A PCA plots of RNA-seq, H3K27me3 or H3K4me2 marks of CAR-T manufactured from healthy donor (HD) central memory (CM)-derived and patient (PT) CM-derived CD8 + T cells. B Numbers of differentially expressed (DEx by RNA-seq) or enriched (DEn by H3K4me2 or H3K27me3) genes when HD CM-derived CAR-T are compared to patient CM-derived CAR-T. C Volcano plot of -log(adjusted P value by Benjamini-Hochberg procedure) in transcript (left panel) or H3K4me2 (middle panel) or H3K27me3 (right panel) signal vs log(fold-change, FC). DEx/DEn genes are denoted purple for HD CM-derived CAR-T, or peach for patient CM-enriched CAR-T. Named genes are transcription factors (TFs) that are DEx/DEn in each analysis. D, E Mean scaled RNA transcript (D), H3K4me2 (E) and H3K27me3 (F) +/- SD signal +1 of exhaustion resistance-associated TF genes differentially expressed or enriched in patient and HD CM-derived CAR-T. Shown is adjusted P value by Benjamini-Hochberg procedure.

Fig. 8. Epigenomic marks in LBCL patient CM-derived CAR-T associated with in vivo accumulation of CAR-T after adoptive transfer.
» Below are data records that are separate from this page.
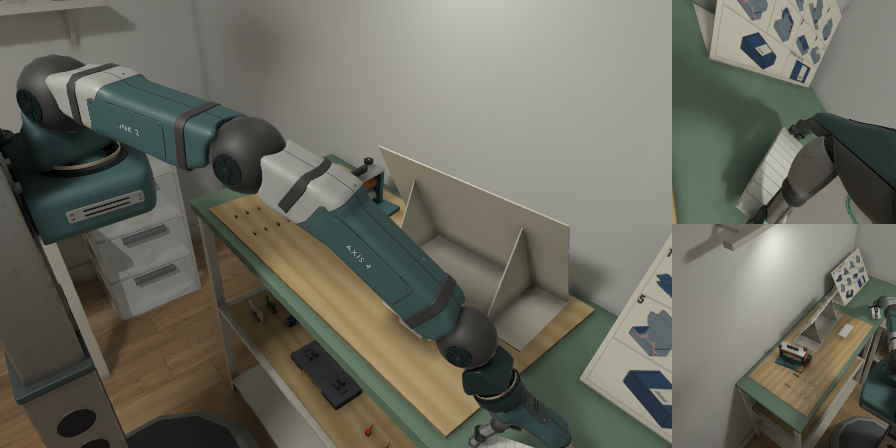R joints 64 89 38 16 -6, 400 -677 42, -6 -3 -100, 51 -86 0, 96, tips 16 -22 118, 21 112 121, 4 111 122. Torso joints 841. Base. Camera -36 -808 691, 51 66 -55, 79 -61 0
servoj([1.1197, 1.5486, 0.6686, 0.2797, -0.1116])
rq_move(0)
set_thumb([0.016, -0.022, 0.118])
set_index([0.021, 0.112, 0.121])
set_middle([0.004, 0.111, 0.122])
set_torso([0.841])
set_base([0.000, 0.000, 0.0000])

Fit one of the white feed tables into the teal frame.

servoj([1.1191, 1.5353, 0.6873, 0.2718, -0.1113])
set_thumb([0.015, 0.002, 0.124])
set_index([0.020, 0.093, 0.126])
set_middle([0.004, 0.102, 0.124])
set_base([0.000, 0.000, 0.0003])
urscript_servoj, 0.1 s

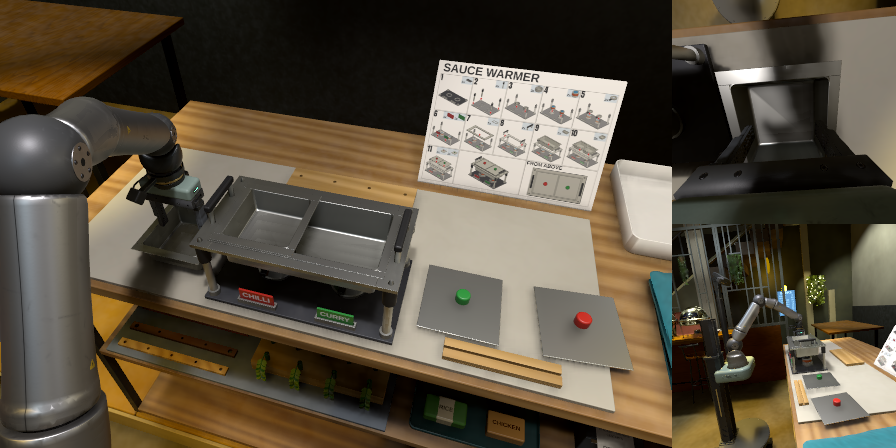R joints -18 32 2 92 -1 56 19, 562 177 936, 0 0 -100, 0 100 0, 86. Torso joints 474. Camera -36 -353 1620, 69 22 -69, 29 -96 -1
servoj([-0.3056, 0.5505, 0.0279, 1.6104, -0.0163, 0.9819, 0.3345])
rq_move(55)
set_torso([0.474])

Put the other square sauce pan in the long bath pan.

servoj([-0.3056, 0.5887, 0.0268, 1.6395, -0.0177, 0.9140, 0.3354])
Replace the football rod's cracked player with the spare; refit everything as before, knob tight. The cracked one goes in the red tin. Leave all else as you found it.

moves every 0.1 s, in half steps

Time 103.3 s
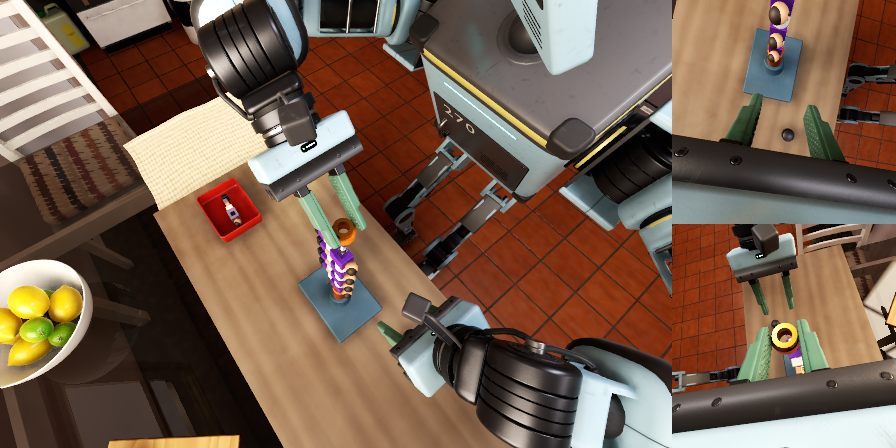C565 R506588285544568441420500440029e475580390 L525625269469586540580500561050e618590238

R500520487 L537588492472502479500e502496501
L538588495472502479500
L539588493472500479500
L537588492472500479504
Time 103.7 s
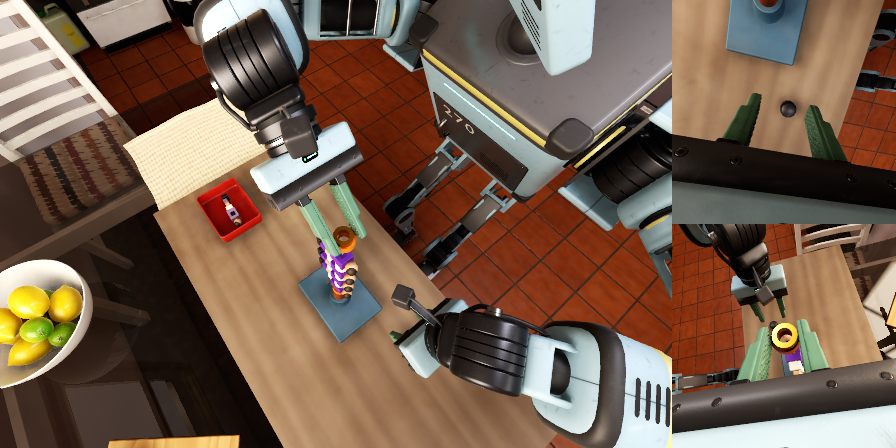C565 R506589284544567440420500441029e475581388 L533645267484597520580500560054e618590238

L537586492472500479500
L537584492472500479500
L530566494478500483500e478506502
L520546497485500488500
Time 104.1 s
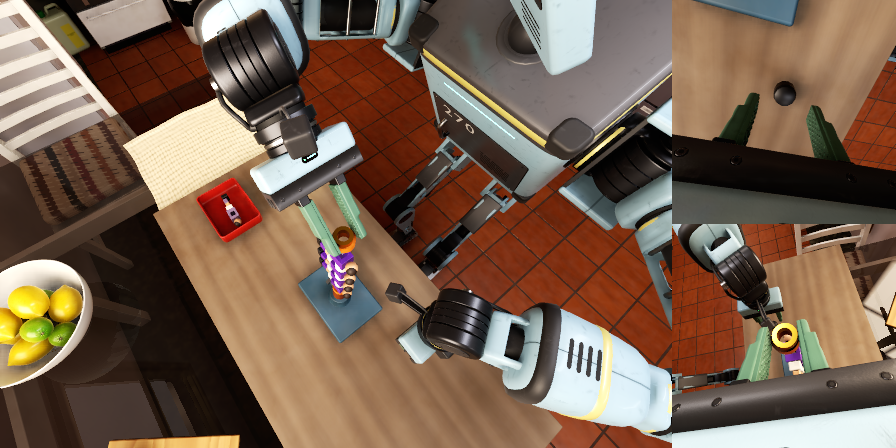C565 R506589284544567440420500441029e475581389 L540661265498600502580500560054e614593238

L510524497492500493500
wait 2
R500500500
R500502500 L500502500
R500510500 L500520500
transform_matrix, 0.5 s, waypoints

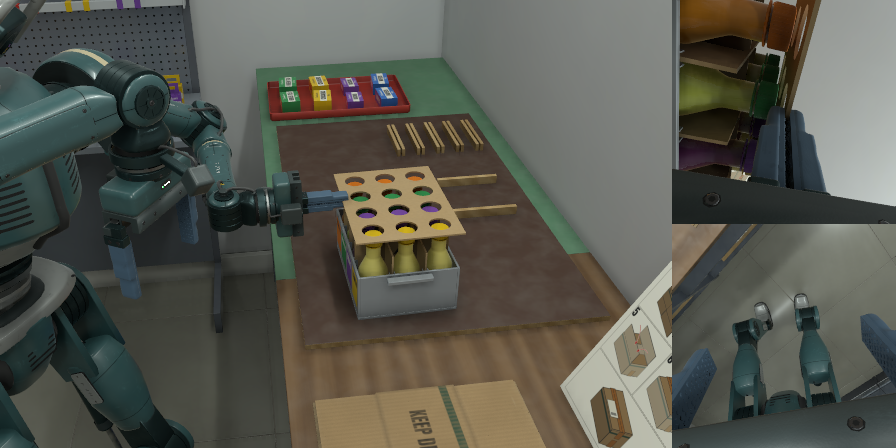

A PCA plots of RNA-seq, H3K27me3 or H3K4me2 histone marks of CAR-T manufactured from central memory (CM)-enriched CD8 + T cells from LBCL patients who achieved CR after CD19-targeted CAR-T immunotherapy (NCT01865617) and showed peak of expansion below the median (red, Low_Expander) or above the median (blue, High_Expander). B Number of differentially expressed (DEx, by limma, LogFC >1, adjusted P < 0.1 by Benjamini-Hochberg procedure) or enriched (DEn, by H3K4me2 and H3K27me3 histone marks, LogFC > 1, adjusted P < 0.1 by Benjamini-Hochberg procedure) genes when comparing Low_Expander and High_Expander. C Volcano plot of -log(adjusted P value by Benjamini-Hochberg procedure) in transcript (left panel) or H3K4me2 (middle panel) or H3K27me3 (right panel) signal vs logFC. Red points indicate genes enriched in low expanding CAR-T and blue points indicate genes enriched in high expanding CAR-T. D-F. Mean scaled KLF7 (D), H3K27me3 (E) and H3K4me2 (F) +/- SD signal +1 of KLF7 target genes in high- vs low-expanding CM-derived patient CAR-T. Shown is adjusted P value by Benjamini-Hochberg procedure. G Mean fold change +/- SD in accumulation of KLF7_P2A_GFP- and control P2A_GFP-lentiviral transduced T cells at increasing viral volumes. n = 5 donors; P values by two-way ANOVA with post-hoc Tukey correction. H Mean change +/- SD in geometric mean fluorescence intensity (geoMFI) of CellTrace Violet (CTV) as an inverse measure of CAR-T proliferation with and without KLF7 co-transduction when exposed to CD19-negative K562 cells. n = 2 donors in technical duplicate, P value by two-way ANOVA with post-hoc Tukey correction. I Mean frequency and 95% confidence intervals (dotted lines) of CD45RA- CCR7+ phenotype cells in CD19-directed CAR-T with and without KLF7 co-transduction. n = 3 donors performed as technical duplicate, P value by two-tailed t test. J Promoter region of IL2 in the human genome and predicted upstream KLF7 binding site. K Mean frequency and 95% confidence intervals (dotted lines) of IL-2 expressing CAR-T by intracellular cytokine staining with and without KLF7 co-transduction when exposed to CD19-negative K562 cells. n = 3 donors performed as technical duplicate, P value by two-tailed t test.